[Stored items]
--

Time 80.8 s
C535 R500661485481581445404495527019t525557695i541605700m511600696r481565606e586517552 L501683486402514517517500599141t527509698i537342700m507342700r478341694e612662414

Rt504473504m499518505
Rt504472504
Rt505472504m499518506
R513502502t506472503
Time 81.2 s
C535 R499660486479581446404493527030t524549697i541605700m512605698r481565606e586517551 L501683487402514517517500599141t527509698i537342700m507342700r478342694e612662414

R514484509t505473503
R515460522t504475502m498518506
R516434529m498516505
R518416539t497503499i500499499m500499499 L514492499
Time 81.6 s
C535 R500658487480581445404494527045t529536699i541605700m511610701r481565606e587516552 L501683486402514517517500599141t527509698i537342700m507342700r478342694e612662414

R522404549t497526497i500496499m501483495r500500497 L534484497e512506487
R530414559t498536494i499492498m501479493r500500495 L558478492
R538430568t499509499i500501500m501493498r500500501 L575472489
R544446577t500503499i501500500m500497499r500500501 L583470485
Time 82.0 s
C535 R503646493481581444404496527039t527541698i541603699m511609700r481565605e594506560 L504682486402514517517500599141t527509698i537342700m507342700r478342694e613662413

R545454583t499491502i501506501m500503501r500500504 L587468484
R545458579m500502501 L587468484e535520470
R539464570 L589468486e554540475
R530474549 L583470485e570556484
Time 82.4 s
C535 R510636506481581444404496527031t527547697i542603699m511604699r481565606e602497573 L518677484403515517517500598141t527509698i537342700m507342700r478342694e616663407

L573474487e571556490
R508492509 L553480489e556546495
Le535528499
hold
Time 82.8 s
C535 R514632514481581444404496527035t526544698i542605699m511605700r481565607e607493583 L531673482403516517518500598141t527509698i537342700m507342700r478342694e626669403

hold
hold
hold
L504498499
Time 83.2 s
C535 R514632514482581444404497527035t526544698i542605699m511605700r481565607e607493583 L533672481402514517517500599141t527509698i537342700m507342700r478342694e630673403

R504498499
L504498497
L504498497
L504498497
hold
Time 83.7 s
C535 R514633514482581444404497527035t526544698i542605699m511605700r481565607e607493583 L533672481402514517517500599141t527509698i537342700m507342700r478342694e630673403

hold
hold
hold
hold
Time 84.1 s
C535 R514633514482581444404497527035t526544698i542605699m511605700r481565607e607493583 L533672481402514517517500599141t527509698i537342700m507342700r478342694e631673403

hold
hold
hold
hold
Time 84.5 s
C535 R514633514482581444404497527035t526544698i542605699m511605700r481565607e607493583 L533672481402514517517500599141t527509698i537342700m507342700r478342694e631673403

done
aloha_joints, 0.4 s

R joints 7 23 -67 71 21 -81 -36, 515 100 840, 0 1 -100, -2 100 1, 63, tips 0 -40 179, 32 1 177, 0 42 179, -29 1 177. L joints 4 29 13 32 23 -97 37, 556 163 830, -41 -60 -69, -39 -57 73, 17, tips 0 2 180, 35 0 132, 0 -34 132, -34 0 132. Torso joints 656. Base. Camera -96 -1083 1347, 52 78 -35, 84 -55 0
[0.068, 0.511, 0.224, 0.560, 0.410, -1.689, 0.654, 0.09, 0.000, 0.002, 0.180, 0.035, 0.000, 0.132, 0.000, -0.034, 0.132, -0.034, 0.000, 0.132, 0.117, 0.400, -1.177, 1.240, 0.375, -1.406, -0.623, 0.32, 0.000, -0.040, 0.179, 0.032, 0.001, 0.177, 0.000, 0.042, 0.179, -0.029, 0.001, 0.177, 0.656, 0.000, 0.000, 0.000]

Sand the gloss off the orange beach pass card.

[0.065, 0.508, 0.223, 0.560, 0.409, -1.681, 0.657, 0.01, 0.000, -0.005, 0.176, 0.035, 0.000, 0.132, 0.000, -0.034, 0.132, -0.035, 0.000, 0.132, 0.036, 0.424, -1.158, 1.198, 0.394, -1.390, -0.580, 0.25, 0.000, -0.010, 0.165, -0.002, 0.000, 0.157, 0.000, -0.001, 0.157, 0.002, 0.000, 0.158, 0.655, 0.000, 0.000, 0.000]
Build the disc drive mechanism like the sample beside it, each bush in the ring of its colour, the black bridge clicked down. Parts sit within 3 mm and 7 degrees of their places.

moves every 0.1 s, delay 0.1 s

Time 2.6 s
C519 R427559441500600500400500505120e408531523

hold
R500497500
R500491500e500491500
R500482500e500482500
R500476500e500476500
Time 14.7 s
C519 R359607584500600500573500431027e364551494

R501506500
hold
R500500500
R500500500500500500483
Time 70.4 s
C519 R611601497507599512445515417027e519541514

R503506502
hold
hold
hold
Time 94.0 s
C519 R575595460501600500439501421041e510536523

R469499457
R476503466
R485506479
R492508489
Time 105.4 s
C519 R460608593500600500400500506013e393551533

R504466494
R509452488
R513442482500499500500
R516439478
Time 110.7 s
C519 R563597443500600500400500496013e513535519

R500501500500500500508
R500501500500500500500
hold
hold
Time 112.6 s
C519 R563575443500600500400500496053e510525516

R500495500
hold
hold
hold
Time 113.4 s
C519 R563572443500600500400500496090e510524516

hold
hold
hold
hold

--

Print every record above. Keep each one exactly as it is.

Time 80.8 s
C535 R500661485481581445404495527019t525557695i541605700m511600696r481565606e586517552 L501683486402514517517500599141t527509698i537342700m507342700r478341694e612662414

Rt504473504m499518505
Rt504472504
Rt505472504m499518506
R513502502t506472503
Time 81.2 s
C535 R499660486479581446404493527030t524549697i541605700m512605698r481565606e586517551 L501683487402514517517500599141t527509698i537342700m507342700r478342694e612662414

R514484509t505473503
R515460522t504475502m498518506
R516434529m498516505
R518416539t497503499i500499499m500499499 L514492499
Time 81.6 s
C535 R500658487480581445404494527045t529536699i541605700m511610701r481565606e587516552 L501683486402514517517500599141t527509698i537342700m507342700r478342694e612662414

R522404549t497526497i500496499m501483495r500500497 L534484497e512506487
R530414559t498536494i499492498m501479493r500500495 L558478492
R538430568t499509499i500501500m501493498r500500501 L575472489
R544446577t500503499i501500500m500497499r500500501 L583470485
Time 82.0 s
C535 R503646493481581444404496527039t527541698i541603699m511609700r481565605e594506560 L504682486402514517517500599141t527509698i537342700m507342700r478342694e613662413

R545454583t499491502i501506501m500503501r500500504 L587468484
R545458579m500502501 L587468484e535520470
R539464570 L589468486e554540475
R530474549 L583470485e570556484
Time 82.4 s
C535 R510636506481581444404496527031t527547697i542603699m511604699r481565606e602497573 L518677484403515517517500598141t527509698i537342700m507342700r478342694e616663407

L573474487e571556490
R508492509 L553480489e556546495
Le535528499
hold
Time 82.8 s
C535 R514632514481581444404496527035t526544698i542605699m511605700r481565607e607493583 L531673482403516517518500598141t527509698i537342700m507342700r478342694e626669403

hold
hold
hold
L504498499
Time 83.2 s
C535 R514632514482581444404497527035t526544698i542605699m511605700r481565607e607493583 L533672481402514517517500599141t527509698i537342700m507342700r478342694e630673403

R504498499
L504498497
L504498497
L504498497
hold
Time 83.7 s
C535 R514633514482581444404497527035t526544698i542605699m511605700r481565607e607493583 L533672481402514517517500599141t527509698i537342700m507342700r478342694e630673403

hold
hold
hold
hold
Time 84.1 s
C535 R514633514482581444404497527035t526544698i542605699m511605700r481565607e607493583 L533672481402514517517500599141t527509698i537342700m507342700r478342694e631673403

hold
hold
hold
hold
Time 84.5 s
C535 R514633514482581444404497527035t526544698i542605699m511605700r481565607e607493583 L533672481402514517517500599141t527509698i537342700m507342700r478342694e631673403

done
aloha_joints, 0.4 s

R joints 7 23 -67 71 21 -81 -36, 515 100 840, 0 1 -100, -2 100 1, 63, tips 0 -40 179, 32 1 177, 0 42 179, -29 1 177. L joints 4 29 13 32 23 -97 37, 556 163 830, -41 -60 -69, -39 -57 73, 17, tips 0 2 180, 35 0 132, 0 -34 132, -34 0 132. Torso joints 656. Base. Camera -96 -1083 1347, 52 78 -35, 84 -55 0
[0.068, 0.511, 0.224, 0.560, 0.410, -1.689, 0.654, 0.09, 0.000, 0.002, 0.180, 0.035, 0.000, 0.132, 0.000, -0.034, 0.132, -0.034, 0.000, 0.132, 0.117, 0.400, -1.177, 1.240, 0.375, -1.406, -0.623, 0.32, 0.000, -0.040, 0.179, 0.032, 0.001, 0.177, 0.000, 0.042, 0.179, -0.029, 0.001, 0.177, 0.656, 0.000, 0.000, 0.000]

Sand the gloss off the orange beach pass card.

[0.065, 0.508, 0.223, 0.560, 0.409, -1.681, 0.657, 0.01, 0.000, -0.005, 0.176, 0.035, 0.000, 0.132, 0.000, -0.034, 0.132, -0.035, 0.000, 0.132, 0.036, 0.424, -1.158, 1.198, 0.394, -1.390, -0.580, 0.25, 0.000, -0.010, 0.165, -0.002, 0.000, 0.157, 0.000, -0.001, 0.157, 0.002, 0.000, 0.158, 0.655, 0.000, 0.000, 0.000]
Build the disc drive mechanism like the sample beside it, each bush in the ring of its colour, the black bridge clicked down. Parts sit within 3 mm and 7 degrees of their places.

moves every 0.1 s, delay 0.1 s

Time 2.6 s
C519 R427559441500600500400500505120e408531523

hold
R500497500
R500491500e500491500
R500482500e500482500
R500476500e500476500
Time 14.7 s
C519 R359607584500600500573500431027e364551494

R501506500
hold
R500500500
R500500500500500500483
Time 70.4 s
C519 R611601497507599512445515417027e519541514

R503506502
hold
hold
hold
Time 94.0 s
C519 R575595460501600500439501421041e510536523

R469499457
R476503466
R485506479
R492508489
Time 105.4 s
C519 R460608593500600500400500506013e393551533

R504466494
R509452488
R513442482500499500500
R516439478
Time 110.7 s
C519 R563597443500600500400500496013e513535519

R500501500500500500508
R500501500500500500500
hold
hold
Time 112.6 s
C519 R563575443500600500400500496053e510525516

R500495500
hold
hold
hold
Time 113.4 s
C519 R563572443500600500400500496090e510524516

hold
hold
hold
hold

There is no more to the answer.